Let's compare the JIT compilation performance first. The following numbers were captured on a 12-core AMD processor.

Library Native Φ-ML
PyTorch 59 123
Jax 152 165
TensorFlow 187 938

Evidently, Φ-ML adds a small overhead to the JIT compilation in PyTorch and Jax, due to the additional shape handling operations. The overhead with TensorFlow is much larger. This is due to the way @tf.function is implemented. It does not simply trace the function with placeholder tensors but utilizes a custom Python code interpreter. While this allows it to capture control flow (if/else/for) more accurately, this results in a large part of the Φ-ML codebase being executed at a much reduced speed.
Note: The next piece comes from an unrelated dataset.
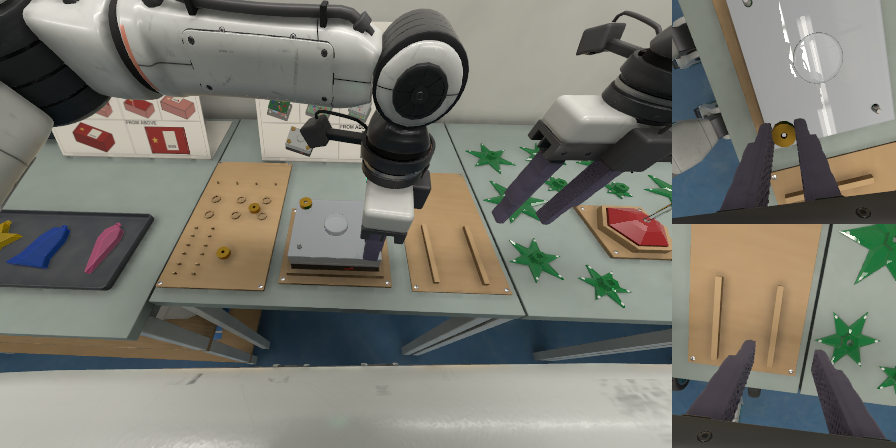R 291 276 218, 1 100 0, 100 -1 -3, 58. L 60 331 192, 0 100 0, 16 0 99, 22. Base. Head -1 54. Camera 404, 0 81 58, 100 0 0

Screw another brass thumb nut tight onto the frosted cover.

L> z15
Importantly, this compilation usually needs to performed only once. All later function invocations can call the already-compiled code.

For the execution performance, we measured the following numbers on an NVIDIA RTX 2070 SUPER (ms/step).

Library Native Φ-ML
PyTorch 45.2 5.0
Jax 19.5 16.1
TensorFlow 23.6 24.3

Here, Φ-ML beats the performance of our native PyTorch implementation and is on-par with TensorFlow and Jax. As discussed above, all extra code of Φ-ML is completely optimized out during JIT compilation, resulting in similar compiled code.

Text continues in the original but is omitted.